Someone recently responded to a post of mine by asking if they could see my code. This sent me into a deep existential conflict! Fact is, I am a huge proponent of open source. I believe it to be the wave of the future and the only way that the digital part of our civilization can progress. But I also don't want to give away all my secrets :(

Instead, I sort of picked a middle ground. It's a bit of a copout, but there are a few reasons why I would rather not just post a thousand lines of code. Firstly.... mine. Mine mine mine mine mine. But seriously, I am a bit protective, because I know how easy it is for someone from the outside to scrounge forums and blogs for code to snatch. I've seen it before, and I bet others in here have horror stories of people presenting copied code as their own. I don't like that. Secondly, the code is a mess right now, and much of it only barely works. I'd rather not spend too much time discussing or, gasp, explaining code that is poorly put together and will soon be obsolete. I don't like to share what I can't defend honorably. And thirdly, I really like to discuss the ideas and science behind it much better, and if people get the code, they want to discuss that code, instead. And IIIIII dun wanna!! In time, though, I hope to open up more. Share my feelings, talk about my dreams and such. *group hug*

And now........... SCIENCE (biatch)!!

The images atop this entry are from the latest test run of the world creation engine. They show mountain ranges, rift canyons, cliffs, and a variety of ways those things interact with each other (the typical one: You run face first into a sudden wall of rock). The entire thing is based on tectonic plates, which is the accepted theory of geology on how continents move over time. To make a long science short, our planet's surface is broken into many distinct 'plates', which are moved by, among other things, molten rock moving around beneath the planet's surface (the semi-liquid 'mantle' under the solid 'crust' that we live on). Where they move into each other, they push their material up to become mountains and other raised features. Where they pull apart, 'rifts', deep cracks in the surface, form, until molten rock from beneath it rise up and cool to become new rock on the edge of the plates. Where they just slip by one another, the plates cause earthquakes due to friction, but this is not simulated here, because this particular bit of world generation creates a static, unchanging planet. For now.

So how does one create a planet of tectonic plates and have them shape the surface? First, let's divide the surface into plates. Simply generate a number of random points on the surface. We call these 'cratons', the name of the first hardened pieces of rock that long ago formed the plates. Whichever craton is closest to a point on the surface, that point is assigned to. The points assigned to a craton make up that one tectonic plate. Easy enough.

Next, how do we make things form along the edges of a tectonic plate? First, we set a maximum distance of the effect. Then we have every point on the surface check not just which craton is the closest, but also which one is the second closest. The closer the distance between the point and the closest craton matches the distance between the point and the second closest craton, the more we raise the point above the surface. That means that points close to mdiways between closest and second closest craton get raised a lot, while points farther away continually get raised less.
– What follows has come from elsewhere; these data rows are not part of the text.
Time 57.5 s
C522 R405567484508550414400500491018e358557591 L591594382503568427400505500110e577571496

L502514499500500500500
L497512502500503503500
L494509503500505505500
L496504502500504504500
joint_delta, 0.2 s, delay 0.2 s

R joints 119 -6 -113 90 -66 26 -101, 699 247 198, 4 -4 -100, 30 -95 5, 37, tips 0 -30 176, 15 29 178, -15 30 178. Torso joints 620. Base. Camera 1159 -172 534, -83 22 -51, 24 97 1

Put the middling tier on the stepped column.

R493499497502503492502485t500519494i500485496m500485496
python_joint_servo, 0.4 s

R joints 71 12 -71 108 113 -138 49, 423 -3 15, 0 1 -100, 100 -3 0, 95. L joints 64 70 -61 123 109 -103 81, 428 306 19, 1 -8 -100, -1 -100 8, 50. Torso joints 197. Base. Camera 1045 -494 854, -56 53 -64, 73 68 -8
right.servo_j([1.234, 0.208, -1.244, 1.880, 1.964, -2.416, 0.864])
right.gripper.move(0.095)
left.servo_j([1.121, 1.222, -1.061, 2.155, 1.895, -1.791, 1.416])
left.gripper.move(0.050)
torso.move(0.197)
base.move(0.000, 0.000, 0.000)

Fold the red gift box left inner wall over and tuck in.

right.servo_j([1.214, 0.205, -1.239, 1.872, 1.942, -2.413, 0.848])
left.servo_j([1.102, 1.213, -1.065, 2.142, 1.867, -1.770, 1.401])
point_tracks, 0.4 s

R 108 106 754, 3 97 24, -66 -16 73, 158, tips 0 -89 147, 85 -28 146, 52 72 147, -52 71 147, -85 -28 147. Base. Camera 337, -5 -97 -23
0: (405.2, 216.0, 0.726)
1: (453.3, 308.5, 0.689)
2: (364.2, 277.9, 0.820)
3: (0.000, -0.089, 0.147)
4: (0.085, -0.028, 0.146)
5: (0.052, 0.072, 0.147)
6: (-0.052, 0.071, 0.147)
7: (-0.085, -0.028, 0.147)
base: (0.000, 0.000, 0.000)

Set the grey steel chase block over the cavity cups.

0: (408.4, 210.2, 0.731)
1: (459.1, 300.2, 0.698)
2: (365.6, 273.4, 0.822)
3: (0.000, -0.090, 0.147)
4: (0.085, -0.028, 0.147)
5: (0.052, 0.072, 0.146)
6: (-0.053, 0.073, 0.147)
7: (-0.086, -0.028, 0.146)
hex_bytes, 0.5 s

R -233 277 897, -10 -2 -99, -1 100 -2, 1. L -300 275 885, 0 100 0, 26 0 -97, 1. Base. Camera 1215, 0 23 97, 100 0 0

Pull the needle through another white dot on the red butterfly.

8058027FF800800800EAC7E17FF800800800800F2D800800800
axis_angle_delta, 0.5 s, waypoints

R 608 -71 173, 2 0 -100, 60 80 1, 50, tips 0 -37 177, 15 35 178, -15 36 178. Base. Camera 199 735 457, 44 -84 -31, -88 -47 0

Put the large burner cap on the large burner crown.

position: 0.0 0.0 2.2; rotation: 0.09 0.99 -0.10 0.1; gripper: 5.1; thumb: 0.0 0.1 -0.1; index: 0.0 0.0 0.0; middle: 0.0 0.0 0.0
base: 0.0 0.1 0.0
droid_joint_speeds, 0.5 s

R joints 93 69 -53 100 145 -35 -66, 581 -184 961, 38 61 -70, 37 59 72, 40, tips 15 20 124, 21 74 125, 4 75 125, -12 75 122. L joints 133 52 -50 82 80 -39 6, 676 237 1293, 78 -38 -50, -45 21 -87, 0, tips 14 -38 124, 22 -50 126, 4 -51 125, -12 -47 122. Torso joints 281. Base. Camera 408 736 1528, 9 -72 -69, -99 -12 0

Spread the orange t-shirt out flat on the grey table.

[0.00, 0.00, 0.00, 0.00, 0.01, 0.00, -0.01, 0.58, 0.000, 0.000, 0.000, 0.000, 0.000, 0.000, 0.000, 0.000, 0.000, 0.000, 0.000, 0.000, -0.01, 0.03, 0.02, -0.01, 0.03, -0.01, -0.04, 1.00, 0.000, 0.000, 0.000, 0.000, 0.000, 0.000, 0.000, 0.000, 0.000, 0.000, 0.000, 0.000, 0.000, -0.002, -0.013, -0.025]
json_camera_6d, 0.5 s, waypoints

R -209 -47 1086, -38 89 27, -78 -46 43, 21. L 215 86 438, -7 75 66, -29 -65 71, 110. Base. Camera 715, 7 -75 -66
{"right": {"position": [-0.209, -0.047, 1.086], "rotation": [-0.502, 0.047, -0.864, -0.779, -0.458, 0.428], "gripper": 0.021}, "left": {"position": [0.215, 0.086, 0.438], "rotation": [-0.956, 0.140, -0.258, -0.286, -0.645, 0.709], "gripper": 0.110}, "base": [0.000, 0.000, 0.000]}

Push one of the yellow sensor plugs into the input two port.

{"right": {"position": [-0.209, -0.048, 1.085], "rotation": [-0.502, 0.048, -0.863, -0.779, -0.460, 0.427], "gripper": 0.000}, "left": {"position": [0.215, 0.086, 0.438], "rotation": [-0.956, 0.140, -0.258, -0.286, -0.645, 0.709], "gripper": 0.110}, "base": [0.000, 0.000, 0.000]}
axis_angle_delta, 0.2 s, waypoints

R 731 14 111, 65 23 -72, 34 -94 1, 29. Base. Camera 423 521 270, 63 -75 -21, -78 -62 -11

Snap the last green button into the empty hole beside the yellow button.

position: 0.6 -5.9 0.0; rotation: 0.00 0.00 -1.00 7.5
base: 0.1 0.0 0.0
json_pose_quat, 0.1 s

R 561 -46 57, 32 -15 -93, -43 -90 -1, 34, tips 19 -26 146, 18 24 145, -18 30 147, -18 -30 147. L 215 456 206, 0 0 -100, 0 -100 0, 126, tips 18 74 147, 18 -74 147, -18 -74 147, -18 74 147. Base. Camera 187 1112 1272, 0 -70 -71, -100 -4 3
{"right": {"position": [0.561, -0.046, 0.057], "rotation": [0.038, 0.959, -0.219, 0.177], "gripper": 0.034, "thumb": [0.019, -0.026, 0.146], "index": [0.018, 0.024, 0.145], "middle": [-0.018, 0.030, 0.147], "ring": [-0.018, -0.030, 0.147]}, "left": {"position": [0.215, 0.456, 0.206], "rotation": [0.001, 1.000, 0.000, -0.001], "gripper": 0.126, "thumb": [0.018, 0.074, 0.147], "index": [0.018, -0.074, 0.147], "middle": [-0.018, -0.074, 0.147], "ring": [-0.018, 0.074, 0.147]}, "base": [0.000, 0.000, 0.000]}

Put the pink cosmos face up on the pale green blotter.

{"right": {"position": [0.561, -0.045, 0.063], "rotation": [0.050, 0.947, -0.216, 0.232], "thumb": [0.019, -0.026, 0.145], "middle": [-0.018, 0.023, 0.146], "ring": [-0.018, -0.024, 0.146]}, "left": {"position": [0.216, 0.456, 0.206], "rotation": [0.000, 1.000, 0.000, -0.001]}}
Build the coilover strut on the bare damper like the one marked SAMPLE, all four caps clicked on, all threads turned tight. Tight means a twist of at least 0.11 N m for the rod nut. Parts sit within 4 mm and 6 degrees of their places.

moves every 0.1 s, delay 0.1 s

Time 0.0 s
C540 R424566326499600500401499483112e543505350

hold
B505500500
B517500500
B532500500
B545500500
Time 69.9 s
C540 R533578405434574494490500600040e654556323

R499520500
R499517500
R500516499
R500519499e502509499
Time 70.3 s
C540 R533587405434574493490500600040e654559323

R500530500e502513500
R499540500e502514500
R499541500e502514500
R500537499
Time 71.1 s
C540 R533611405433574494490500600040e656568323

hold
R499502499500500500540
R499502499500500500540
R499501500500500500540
The result: Basic mountains. The greater the maximum distance of the effect, the flatter (wider, not lower) the mountains become.

But that gives us mountains along all tectonic edges. We want some places to meet as mountains, but others to glide past each other, and others yet to pull apart and create deep rifts! How that??

Firstly, every craton gets a vector that defines its movement over the last millions of years. Once it has that, we can take the dot product of that vector against the vector we get from the closest craton to the point exactly between it and the second closest. In more layman's terms, we check how closely the plate's (craton's) movement matches the direction from it to the point right between the two plates. The greater the result, the more the points on the surface rise (i.e. you multiply the dot product with the amount of rise). And since a craton moving away from the other craton means a negative result, points that used to rise will drop, creating rifts, like valleys.

It took a little while to put all these things together, put for basic tectonics, they seem to work quite nicely. I am now trying to figure out how to make mountains and valleys more interesting, without compromising the simple but scientifically based generation. In real geology, converging plates (plates that move into each other, creating mountains) crack and splinter at the edge, making pieces of them shoot up at different rates, creating not a single straight line of mountain, but jagged ridges and splintered paths of mountain ranges. Rifts, on the other hand, have chunks break off at the edges, forming a kind of 'crumbling stairway' effect, rather than just a clean slope. And where plates slide along each other, they snake up and down against one another, creating weird patterns of rock shooting up and then dropping down, like two rags tangled up in one another. I am hoping all of this can be boiled down to a single, coherent algorithm, much like the stuff above. But science is a cruel mistress, and she will no doubt have her wicked way with me.....

Other than posting long sections of code, I am very open for questions on this, including thoughts on geological effects I have not yet implemented. The practice of converting science to computer algorithms is hard, but amazing to be part of, and I love discussing it and learning the perspectives of other people! I hope before long to have a more solid methodology for converting science into games, but for now, I must take it bit by bit, making each work the best I can. Once it truly clicks, I will let you know..!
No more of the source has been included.